Logstash: MalformedCSVError

Hi,

can anybody help me to find the right mutate => gsub definition to avoid these warnings / errors:

[WARN ] 2023-08-08 07:05:15.003 [[main]>worker20] csv - Error parsing csv {:field=>"message", :source=>"16600,26200,\" 2004 hat Snow Patrol \\\"Run\\\" rausgebracht und nur vier Jahre später hat diesen Song\"", :exception=>#<CSV::MalformedCSVError: Any value after quoted field isn't allowed in line 1.>}

I´ve tried:

  mutate {
    gsub => ["message","\"","'"]

but it doesn´t work. Thanks!

Welcome to the community!

I have assumed this is your message:

You can use this:

 	mutate{ gsub => [ "message", '\"', "'" ] }
 	mutate{ gsub => [ "message", "[\\]", '' ] }

To get:
"message" => "16600,26200,' 2004 hat Snow Patrol 'Run' rausgebracht und nur vier Jahre später hat diesen Song'"

Thanks, so I need both?

Yes, because without 2nd gsub, you will get:
message" => "16600,26200,\\' 2004 hat Snow Patrol \\\\\\'Run\\\\\\' rausgebracht und nur vier Jahre später hat diesen Song\\'"

Thanks, so this is my config:

input {
  file {
    path => "/home/ai-upload/vtt/*.csv" 
    start_position => "beginning"
    sincedb_path => "/home/ai-upload/sincedb" 
  }
}

filter {
  csv {
    separator => ","
    columns => ["start", "end", "text", "Timestamp"]
  }
  mutate{ gsub => [ "message", '\"', "'" ] }
  mutate{ gsub => [ "message", "[\\]", '' ] }
  mutate { remove_field => ["path", "host", "@timestamp", "@version"] }
}

output {
  elasticsearch {
    hosts => ["http://localhost:9200"]
    index => "moderationen"
  }
}

I´ve tested it, but the errors persist:

[WARN ] 2023-08-08 08:23:19.087 [[main]>worker31] csv - Error parsing csv {:field=>"message", :source=>"15000,19000,\" The Boss Hoss kennt ihr schon von ihrem letzten Megahit, nämlich \\\"Little Help\\\".\"", :exception=>#<CSV::MalformedCSVError: Any value after quoted field isn't allowed in line 1.>}

Try like this, first replace:

filter {

  mutate{ gsub => [ "message", '\"', "'" ] }
  mutate{ gsub => [ "message", "[\\]", '' ] }

  csv {
    separator => ","
    columns => ["start", "end", "text", "Timestamp"]
  }

Thanks, this works, but now the columns are splitted different. It seems that the mutation generates a new line seperator. Can I avoid this?

You have 3 columns:
columns => ["start", "end", "text"]

I don't see the Timestamp column in samples.
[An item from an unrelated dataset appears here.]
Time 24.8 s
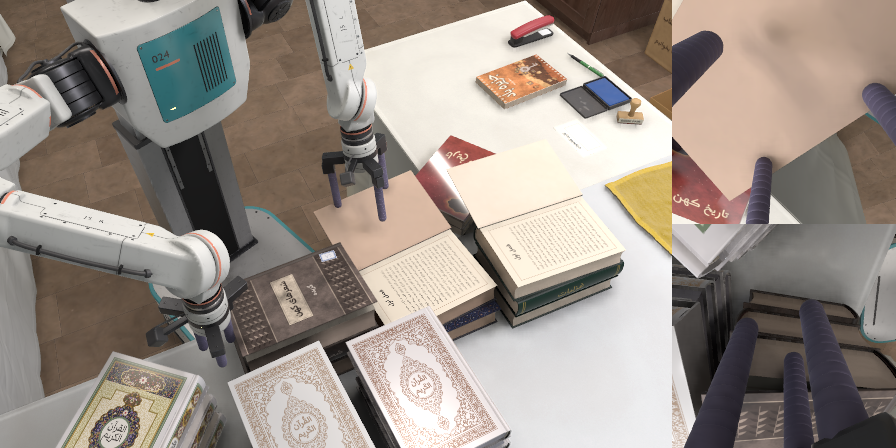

I´ve checked that. Now the script includes the column Timestamp. I think it is the semicolon within the column text - e.g.:

53760,59640," Wenn ihr wisst, wo es staut oder wo vielleicht geblitzt wird, ruft an 07 32 3 mal die 7 3",Wed 10 May 2023 04:56:33 AM CEST

Is there another mutation necessary?

In that case you would use

    mutate{ gsub => [ "message", "'", '"' ] }
    csv {}

If you also have lines like the first one you shared you may need to make the mutates conditional.